Haiti news: Georg Willeit returns to Port-au-Prince
Georg Willeit returns to Haiti nine months on and asks whats in store for Haiti's future
Austrian Georg Willeit was on site in Haiti just a week after the earthquake: his purpose - to co-ordinate international communications for SOS Children's Villages for a month and help with every possible logistical challenge during this critical first phase. Nine months later he returned to Port-au-Prince:
What will it be like this time, what will have changed, where has progress been made, if at all? With these questions in mind, I arrived in Haiti for the third time after the earthquake. At the same time though, I knew from my last visit in May not to expect too much.
The situation has calmed down now in the SOS Children's Village, the upheaval of the first few weeks has subsided, and everyday life has visibly returned to normal. Yet you need to take a closer look to notice that many things are no longer the same. The last shelters are only just being built on the huge sports ground of the SOS Children's Village in Santo - temporary, prefabricated little houses. The folded components lay for months on end, with customs firstly in the Dominican Republic and then in Haiti. Now they are finally providing the urgently needed relief. Until now an average of 20 children have lived in each of the family houses in the SOS Children's Village, and with all the admirable efforts of the SOS mothers it is good thing that more children can now be moved into the little houses with their carers.
I was surprised at the situation in the city of Port-au-Prince. Much of the rubble has now been cleared away, houses have been partially or completely demolished, and the condition of many houses has been surveyed and sorted into groups. Now the houses have been given red, yellow or green stamps, meaning "demolish", "renovate" or "OK without further work". In many parts of the city there is unfortunately far too much red and yellow. So the first impression is not quite as drastic in visual terms. Many locals, and even some outsiders who know Haiti, say: "The city has never been so clean and tidy". For someone like me, who witnessed Haiti for the first time just after the earthquake, it is almost impossible to believe.
On closer observation you realise that high stone walls have now been built around many of the emergency relief camps established since January. It makes sense for the people in the camps, who evidently had enough of living in a goldfish bowl. But now it's also as if these endlessly vast tented cities were no longer even there. Inside the camps the tents have been improved, while tarpaulin structures provide a reasonable level of shade and protection from the rain. And more than ever there is the danger that permanent slums will evolve from most of these original makeshift camps - barely visible from the outside, and a dramatic sight from within.
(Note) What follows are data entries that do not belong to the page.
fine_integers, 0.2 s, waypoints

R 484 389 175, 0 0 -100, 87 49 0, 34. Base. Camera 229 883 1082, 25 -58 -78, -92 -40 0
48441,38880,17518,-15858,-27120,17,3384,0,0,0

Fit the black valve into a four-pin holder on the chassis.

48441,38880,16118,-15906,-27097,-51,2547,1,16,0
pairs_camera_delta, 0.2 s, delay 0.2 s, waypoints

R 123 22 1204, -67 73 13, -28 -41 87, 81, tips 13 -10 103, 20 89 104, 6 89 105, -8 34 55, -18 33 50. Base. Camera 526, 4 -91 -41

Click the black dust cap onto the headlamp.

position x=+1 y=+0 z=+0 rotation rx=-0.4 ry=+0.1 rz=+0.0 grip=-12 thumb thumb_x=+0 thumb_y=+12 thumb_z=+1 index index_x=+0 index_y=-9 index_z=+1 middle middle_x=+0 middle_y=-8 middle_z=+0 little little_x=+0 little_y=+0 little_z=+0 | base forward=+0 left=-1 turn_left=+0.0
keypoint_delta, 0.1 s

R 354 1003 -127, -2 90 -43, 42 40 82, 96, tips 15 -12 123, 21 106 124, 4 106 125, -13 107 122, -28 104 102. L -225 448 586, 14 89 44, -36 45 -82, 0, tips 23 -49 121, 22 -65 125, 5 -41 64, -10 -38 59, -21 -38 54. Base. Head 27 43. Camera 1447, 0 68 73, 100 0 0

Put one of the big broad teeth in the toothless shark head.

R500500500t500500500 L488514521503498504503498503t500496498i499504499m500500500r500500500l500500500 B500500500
The planned relocation to more substantial housing and camps protected from flooding has barely started.
What is tangible and visible is a heightened sense of dissatisfaction and impatience among the people, who are now more likely to approach you and beg. This time I also felt that the security situation was relatively tense. It is certainly not advisable now to set foot in a camp without the presence of a camp official. What is difficult for outsiders to comprehend is the discrepancy between the population's understandable urgent needs and impatience and the slow pace of the authorities. The work of every NGO is hampered by bureaucratic restrictions, whether it is customs or tax-related red tape, or virtually intangible contacts in the authorities. Now there is the additional complication of elections being held in November. Sixty eight different lists are standing, and this too is slowing down all the decision-making processes because no one knows if he or she will still be in office at the end of November.